História da Britânia – Tempos Remotos – Os Romanos

Origem da palavra “Britain”

O nome “Britain” veio da palavra “Pretani“, que é a palavra em greco-romano para os habitantes da Britânia. Os romanos pronunciavam erroneamente e falavam “Britannia”.

Causas da invasão à Grã-Bretanha:

Os Celtas britânicos estavam trabalhando em conjunto com os Celtas da Gália contra os romanos. Os Celtas britânicos forneciam comida e permitiam que os gauleses se escondessem em suas terras.

Há uma outra razão, também, para a invasão romana. Os Celtas da Britânia usavam gados para puxar o arado, o que significava que aquelas ricas e pesadas terras poderiam servir para lavrar.

Sob o domínio Celta, a grã-bretanha se tornou uma importante produtora de alimentos por causa do seu clima ameno. Já exportavam milho e animais, tais como cães de caça, mas também escravos, para a Europa continental. Os romanos poderiam fazer uso da comida britânica para o próprio exército na luta contra os gauleses.

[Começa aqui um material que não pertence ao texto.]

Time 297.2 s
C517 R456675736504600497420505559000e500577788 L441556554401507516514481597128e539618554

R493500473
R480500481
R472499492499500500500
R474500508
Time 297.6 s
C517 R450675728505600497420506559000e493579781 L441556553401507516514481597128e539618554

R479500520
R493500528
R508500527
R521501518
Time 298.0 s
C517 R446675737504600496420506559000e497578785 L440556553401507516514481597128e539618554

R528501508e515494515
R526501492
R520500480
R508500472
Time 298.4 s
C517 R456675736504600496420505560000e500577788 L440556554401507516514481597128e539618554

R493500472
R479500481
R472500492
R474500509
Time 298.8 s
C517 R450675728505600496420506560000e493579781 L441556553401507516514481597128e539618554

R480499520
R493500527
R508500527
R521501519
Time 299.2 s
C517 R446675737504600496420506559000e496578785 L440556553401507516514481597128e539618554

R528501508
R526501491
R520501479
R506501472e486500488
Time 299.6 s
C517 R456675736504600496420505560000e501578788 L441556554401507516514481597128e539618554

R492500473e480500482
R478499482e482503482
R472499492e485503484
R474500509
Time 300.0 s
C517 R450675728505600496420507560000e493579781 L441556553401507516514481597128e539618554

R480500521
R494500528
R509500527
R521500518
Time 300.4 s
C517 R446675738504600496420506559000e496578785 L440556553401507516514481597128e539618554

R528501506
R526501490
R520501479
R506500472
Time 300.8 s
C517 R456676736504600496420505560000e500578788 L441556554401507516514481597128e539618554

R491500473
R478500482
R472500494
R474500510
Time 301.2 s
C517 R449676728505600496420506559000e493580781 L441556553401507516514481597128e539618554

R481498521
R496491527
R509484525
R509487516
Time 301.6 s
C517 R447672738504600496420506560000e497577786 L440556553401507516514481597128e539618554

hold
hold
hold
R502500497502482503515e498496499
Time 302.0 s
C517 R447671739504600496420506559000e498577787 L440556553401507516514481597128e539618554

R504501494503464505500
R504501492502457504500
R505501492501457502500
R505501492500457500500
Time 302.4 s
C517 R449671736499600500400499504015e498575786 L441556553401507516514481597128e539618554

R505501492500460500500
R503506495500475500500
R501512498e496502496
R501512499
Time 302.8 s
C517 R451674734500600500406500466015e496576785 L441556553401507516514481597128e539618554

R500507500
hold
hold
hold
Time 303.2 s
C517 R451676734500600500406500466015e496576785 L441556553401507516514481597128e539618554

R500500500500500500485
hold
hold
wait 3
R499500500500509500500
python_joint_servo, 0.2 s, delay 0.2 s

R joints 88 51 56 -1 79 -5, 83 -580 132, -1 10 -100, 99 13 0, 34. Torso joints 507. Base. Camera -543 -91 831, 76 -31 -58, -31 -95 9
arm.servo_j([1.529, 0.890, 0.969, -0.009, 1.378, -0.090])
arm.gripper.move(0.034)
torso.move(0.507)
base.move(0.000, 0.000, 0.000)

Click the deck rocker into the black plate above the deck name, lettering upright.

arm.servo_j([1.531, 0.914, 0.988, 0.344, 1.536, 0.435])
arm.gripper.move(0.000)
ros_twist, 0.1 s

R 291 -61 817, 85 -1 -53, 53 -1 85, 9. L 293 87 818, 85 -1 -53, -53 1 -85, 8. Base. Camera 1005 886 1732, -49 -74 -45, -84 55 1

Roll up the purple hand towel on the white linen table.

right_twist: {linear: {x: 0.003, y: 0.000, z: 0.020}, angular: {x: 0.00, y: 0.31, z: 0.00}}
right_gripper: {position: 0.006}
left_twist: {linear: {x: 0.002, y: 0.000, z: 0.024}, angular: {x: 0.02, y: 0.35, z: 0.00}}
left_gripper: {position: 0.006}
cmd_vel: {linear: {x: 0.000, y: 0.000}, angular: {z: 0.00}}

Júlio Cesar visitou brevemente a ilha britânica em 55 a.C., mas os romanos só a ocuparam quase um século depois, em 43 d.C. Eles estavam realmente determinados a conquistar toda a ilha. Tiveram poucas dificuldades, tirando a revolta de Boadicea, pois tinham exércitos bem treinados e os Celtas lutavam entre si. Os romanos os consideram insanos de guerra, pois “tinham uma alta espirituosidade e eram rápidos”. Esta descrição pode corresponder aos escoceses, irlandeses e galeses hoje.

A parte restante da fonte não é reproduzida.